Oh yeah, plugins. Cool. All makes sense now.

Maybe next time I do this I'll try Atlas.

thanks
JM

On 5/27/25 23:23, Ben Stern wrote:
dlopen is one way to allow plugins (aka extensions) to work.  If I can
arbitrarily open shared object files (aka libraries) at runtime, aka link
them in at runtime, I can extend a program without needing the original
author to know everything my extension does.

It's analogous to Perl's "use" functionality.  (I'm not asserting "use
DBI::DBD" does a dlopen, but I'm not asserting it doesn't, either.)

I also don't know why octave doesn't link explicitly against liboctave but
I'm sure there's a reason.  Perhaps this way liboctave can be upgraded
underneath octave without having to relink it, but this is mere speculation.

Cheers,
Ben

On Tue, May 27, 2025 at 12:51:09AM -0400, J. Milgram wrote:
hmm... dl ... open

Ah, so then ... dlopening liboctave is a way for octave to get to
libopenblas, without it being picked up by "ldd octave" ...(?) That explains
a lot.

Dumb related question: why does dlopen exist? Why not just link to the
shared object at compile time?

thx
Judah


On 5/25/25 22:02, Ben Stern wrote:
0 bstern@farad:~$ ldd /usr/lib64/octave/7.3.0/liboctave.so.9.0.0 | grep -i blas
         libopenblas.so.0 => /usr/lib64/libopenblas.so.0 (0x00007f0dfe74e000)

Looks like:

- octave dlopens liboctave at runtime

- I need to upgrade octave

Ben

On Sun, May 25, 2025 at 06:34:39PM -0400, J. Milgram wrote:
Good idea to check with "strings" ... nothing familiar popped up, though.
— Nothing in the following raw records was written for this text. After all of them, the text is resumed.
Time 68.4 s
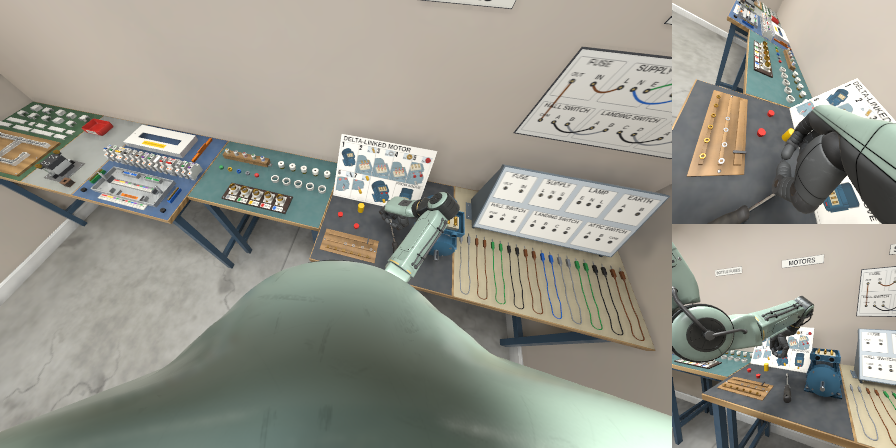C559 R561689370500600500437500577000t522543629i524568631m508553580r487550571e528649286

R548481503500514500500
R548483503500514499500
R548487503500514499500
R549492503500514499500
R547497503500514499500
I was able to convince myself by experiment that "strings" would have popped
out the blas symbols if blas had been statically linked so that's a good
tool for the toolbox.

thanks
Judah





On 5/25/25 17:54, Peter J. Teuben wrote:
Maybe a statc link. The strings command might give names you recognize

On Sun, May 25, 2025, 17:02 J. Milgram <milg...@cgpp.com> wrote:

    Here's a mystery I'm hoping someone can explain:

    I just built octave (9.2.0). As usual, an easy build.  But this
    time I'm
    curious: How can I confirm that it linked against OpenBLAS and not
    one
    of the  other blas's I  have installed?

    ldd /usr/bin/octave doesn't turn up any blas libraries at all. (huh?!)

    The build procedure  is advertised as using the first blas it
    finds from
    the list [ OpenBLAS, atlas, netlib reference implementation ]. I have
    the first and third installed so  am hoping for OpenBLAS.

    Anyone know a way to check this? Or why ldd doesn't show the
    executable
    linked to any blas at all?

    thanks! And a meaningful Mem Day to all.